Yerel Seçimler
Seyfettin Yıldırım, bir güzel insan. CHP İstanbul Çekmeköy Belediye Başkan adayı. 01-03-2019 Cuma günü Ordu Basın Kuruluşları Derneği olarak Sayın Seyfettin Yıldırıma destek ziyaretinde bulunduk. Çekmeköy’deki seçim irtibat bürosunda, güler yüzü ile bizleri karşılamasından oldukça mutluluk duyduk.
Seyfettin beyi dinlerken Yunus Emre’nin insan sevgisinde, Mevlana’nın hoşgörüsünde, Hacı Bektaş felsefesinin derinliklerinde ve Şeyh Edebali’nin nasihatlerinde buldum kendimi. İnsana dokunan, onu ötekileştirmeyen, yücelten ve değerli kılan bir yaklaşımı gördüm Seyfettin Yıldırım’ın yaklaşımında. Ahmet Yesevi’den beri süzülüp gelen “ İnsanı yücelt ki devlet yaşasın.” anlayışının yansımalarını gördüm. Çekmeköy halkının ne kadar şanslı olduğunu düşündüm o arada.

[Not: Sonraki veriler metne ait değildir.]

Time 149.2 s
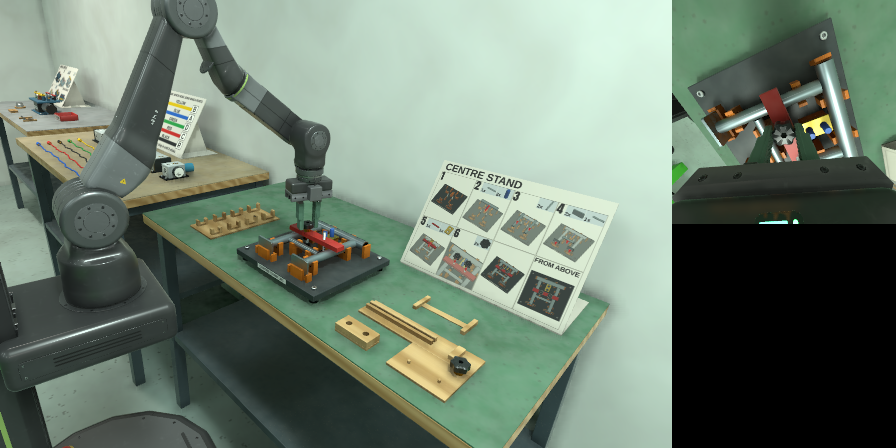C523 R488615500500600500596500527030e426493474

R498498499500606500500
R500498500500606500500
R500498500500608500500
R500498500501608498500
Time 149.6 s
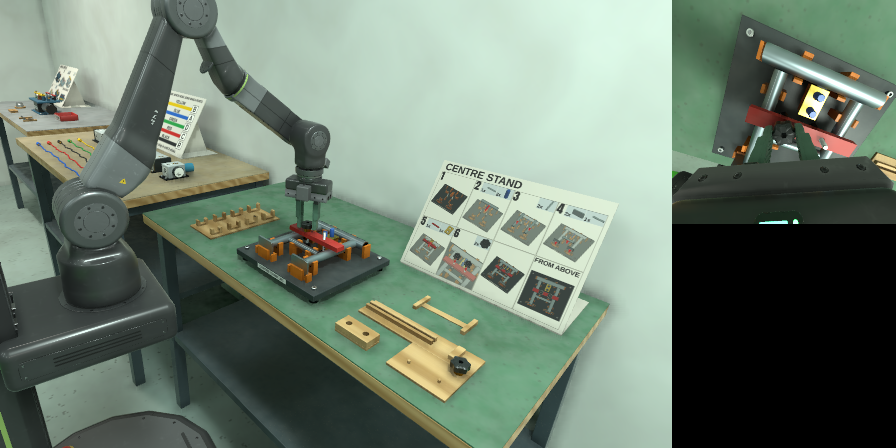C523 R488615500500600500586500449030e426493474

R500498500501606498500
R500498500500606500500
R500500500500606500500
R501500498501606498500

Seyfettin Yıldırım’ın yaklaşımlarının İstanbul Büyükşehir Belediye Başkan adayı Ekrem İmamoğlu’nun dünya görüşü ve beşeri ilişkileri ile örtüştüğünü düşündüm birden bire. Bu uyumu sağlayan CHP yönetimini kutlamak istiyorum. Gönül isterdi ki diğer bölgelerde de aynı uyum gözetilsin.
Sevgili Seyfettin Yıldırıma çıktığı bu anlamlı ve çetin yolculukta kolaylıklar ve başarılar dilerken, üzerimize düşen her türlü sorumluluğu üstlenmeye hazır olduğumuzu da bildirmek istiyorum.

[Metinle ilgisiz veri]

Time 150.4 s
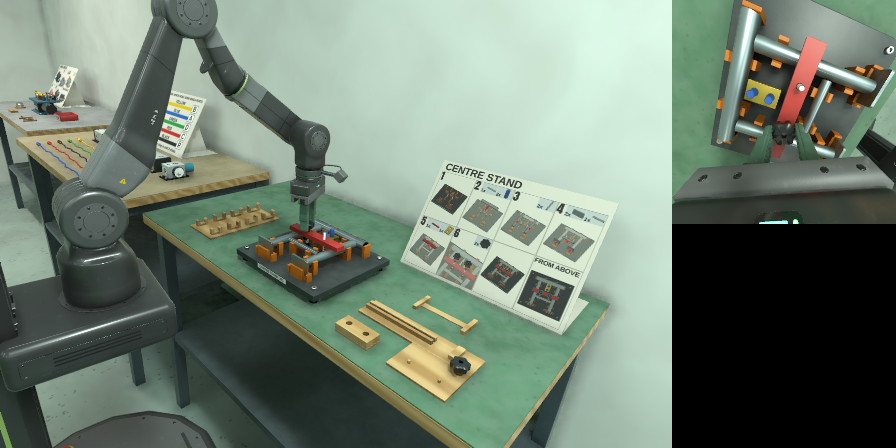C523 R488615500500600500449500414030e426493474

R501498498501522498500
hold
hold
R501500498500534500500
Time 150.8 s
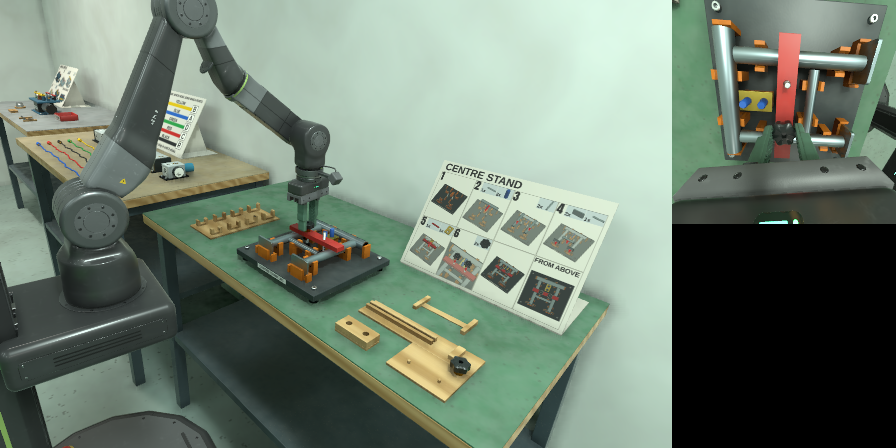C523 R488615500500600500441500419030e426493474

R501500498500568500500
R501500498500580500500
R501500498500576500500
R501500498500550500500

Belediye başkanı ve meclis üyelerinin belirlenmesindeki anti demokratik tavır CHP de büyük çalkantılara yol açtı. İstanbul’da Sivas’tan sonra en fazla nüfusa sahip olan Ordu’lu adayların göz ardı edilmesi ise adeta gelenekselleşti. Ordu’lu parti yöneticileri, ne yazık ki bu konuda oldukça aciz kaldılar. Çevrelerindeki dar çemberi kırıp da geniş halk yığınlarının taleplerini öğrenme şansını yitirdiler. Halkla aralarında iletişim sağlama yerine iletişimi koparmayı çıkar yol olarak gördüler. Birleşerek güçlenelim yerine az olsun benim olsun anlayışını sürdürmeye çalıştılar.
Aslında Kâğıthane Belediyesi için de gönlümden sevgili Temel Başalan ismi geçiyordu. Temel kardeşimin böyle bir sorumluluğu çoktan hak ettiğini düşünüyordum. Ama olmadı. Sağlık olsun demek istiyorum.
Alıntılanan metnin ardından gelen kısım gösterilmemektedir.